Итак, как я уже и говорил, вся научная деятельность Лазаря Меклера – как, впрочем, и вся его остальная жизнь – состоит из глубочайших парадоксов и необъяснимого с общепринятых позиций. Он был лишь старшим лаборантом, а труды его печатались в знаменитом английском «Нейчуре» (до страниц журнала тут доходит один из ста присланных материалов, а написанные в СССР вообще появлялись считаные разы в год). Известные советские учёные ещё в середине 50-х годов оценивали его диссертационную работу как крупное научное событие, как труд, намного превосходящий уровень докторской диссертации, а он подходил к своему 70-летию только со степенью кандидата наук. На публикации Меклера поступили из-за рубежа тысячи запросов, а он, продолжая интенсивно работать, не печатался к 1987 году более пяти лет. В чём тут дело?
– Он сумасшедший, – говорили одни.
– Гений, – заявляли их оппоненты.
И те и другие, полностью подтверждая моё первое представление о Меклере, приводили веские аргументы в свою пользу, но никто не обвинял учёного в некомпетентности или шарлатанстве, хотя наряду с самыми восторженными отзывами встречались довольно осторожные и даже активно неприязненные оценки. Что ж, сомнения и противоположные взгляды – нормальное дело в научном мире, но при чём же здесь практически полное выключение неординарного учёного из научной жизни целой страны?
Весь трагизм ситуации в характере Меклера, – объясняли мне знающие все тонкости этой необычной истории учёные, – максималистском, колючем, нетерпимом. В его полном неумении быть дипломатом хотя бы иногда. Он мог принести в солидный научный журнал статью объёмом в 50 страниц и, когда её с радостью принимали, наотрез отказаться, поскольку для печати требовалось не более 10 страниц, а он не желал поступиться и строкой. Работая в Онкологическом центре АМН СССР, мог без раздумий на представительном учёном совете во всеуслышание заявить, что завлаб Н. «даром штаны протирает и за 10 лет ничего путного в науке не сделал». Мог задержать летом намеченный отпуск своим подчинённым только потому, что заканчивался важный многолетний эксперимент, и сотрудники (включая и его самого) работали у него до ночи. Не всем, естественно, это нравилось.

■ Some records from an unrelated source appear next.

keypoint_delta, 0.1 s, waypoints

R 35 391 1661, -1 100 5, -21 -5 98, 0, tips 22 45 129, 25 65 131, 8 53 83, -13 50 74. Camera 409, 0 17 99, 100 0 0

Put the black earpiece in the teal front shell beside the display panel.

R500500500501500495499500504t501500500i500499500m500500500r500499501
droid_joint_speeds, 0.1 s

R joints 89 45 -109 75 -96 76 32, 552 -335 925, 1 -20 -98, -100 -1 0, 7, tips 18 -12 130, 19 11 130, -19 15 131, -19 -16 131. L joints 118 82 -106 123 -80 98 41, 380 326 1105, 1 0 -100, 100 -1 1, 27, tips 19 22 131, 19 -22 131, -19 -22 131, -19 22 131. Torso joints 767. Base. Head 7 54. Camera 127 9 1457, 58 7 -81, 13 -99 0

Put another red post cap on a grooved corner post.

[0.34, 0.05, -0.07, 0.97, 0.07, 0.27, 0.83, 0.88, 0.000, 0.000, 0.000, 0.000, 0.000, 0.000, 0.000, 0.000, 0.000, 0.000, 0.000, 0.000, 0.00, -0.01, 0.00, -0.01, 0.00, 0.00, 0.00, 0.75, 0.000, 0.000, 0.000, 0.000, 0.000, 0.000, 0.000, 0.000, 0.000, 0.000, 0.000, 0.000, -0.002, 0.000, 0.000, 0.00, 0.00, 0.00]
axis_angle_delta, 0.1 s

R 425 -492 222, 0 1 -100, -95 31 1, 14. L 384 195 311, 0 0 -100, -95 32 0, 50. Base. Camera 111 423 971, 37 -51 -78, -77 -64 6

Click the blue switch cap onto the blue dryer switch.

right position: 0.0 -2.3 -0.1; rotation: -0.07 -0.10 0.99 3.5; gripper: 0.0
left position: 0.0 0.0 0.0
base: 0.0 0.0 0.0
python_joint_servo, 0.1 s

Неудобные люди. Неуживчивые, создающие напряжённость в коллективах и большие неудобства для начальников и чиновников, – как борются порой с ними, как упорно стараются переделать или, если не получается, выжить! Прекрасно зная, что личности неординарные, занятые лишь своим делом, полностью ему отдающиеся и считающие его самым важным ни свете, не умеют и не желают ни притворяться, ни лицемерить, ни лавировать. И поэтому в конце концов, несмотря на их отчаянное сопротивление, от них всё же избавляются. Ибо в закулисной борьбе, в подлых служебных интригах такие действительно более всех уязвимы. А избавившись наконец от такого неугодного, вздыхают с облегчением, успокаивая себя и окружающих тем, что, мол, общее дело от этого только выиграло, а незаменимых не бывает.
Бывает! Такова диалектика таланта: с ним и вправду нелегко работать бок о бок, но без него теряется то главное в науке, чего не может восполнить и целый батальон посредственностей, послушников, – творчество, свободный полёт фантазии одарённого человека. Лазарь Борисович Меклер был именно таким человеком.
В начале 1975 года ему всё же пришлось окончательно уйти из Онкологического центра АМН СССР, где он в то время работал. Уйти в результате умело организованной кампании по жалобам недовольных подчинённых – тех самых, которым он в интересах важного эксперимента задерживал отпуск. Он попытался сопротивляться, его поддержали и некоторые учёные – возник скандал, в результате которого Меклер был восстановлен на работе приказом аж самого президента медицинской академии наук. Однако неуживчивый учёный настолько допёк руководство центра, что от него решили избавиться любым способом. Президенту подчинились, уволенного восстановили в должности, но поставили условие: или он полностью отказывается от продолжения работ в прежнем направлении – в области биологии опухолей и биологии вообще – и будет заниматься только прикладной органической химией, или уходит из Онкологического центра по собственному желанию (и, намекали, – из науки вообще). И это притом, что помимо решения президента АМН было принципиальное согласие Госкомитета по науке и технике Совмина СССР не только финансировать продолжение его исследований в прежнем направлении, но и поддержать в прикладном плане: расширить их для завершения начатой работы по получению злокачественных клеток – продуцентов биологически активных, лечебных препаратов, в том числе и антител. Не финансировали, не поддержали, не расширили. Эти самые антитела в скором времени были получены за рубежом и названы гибридомами, за них получили Нобелевскую премию. А Меклеру и впрямь пришлось выбирать.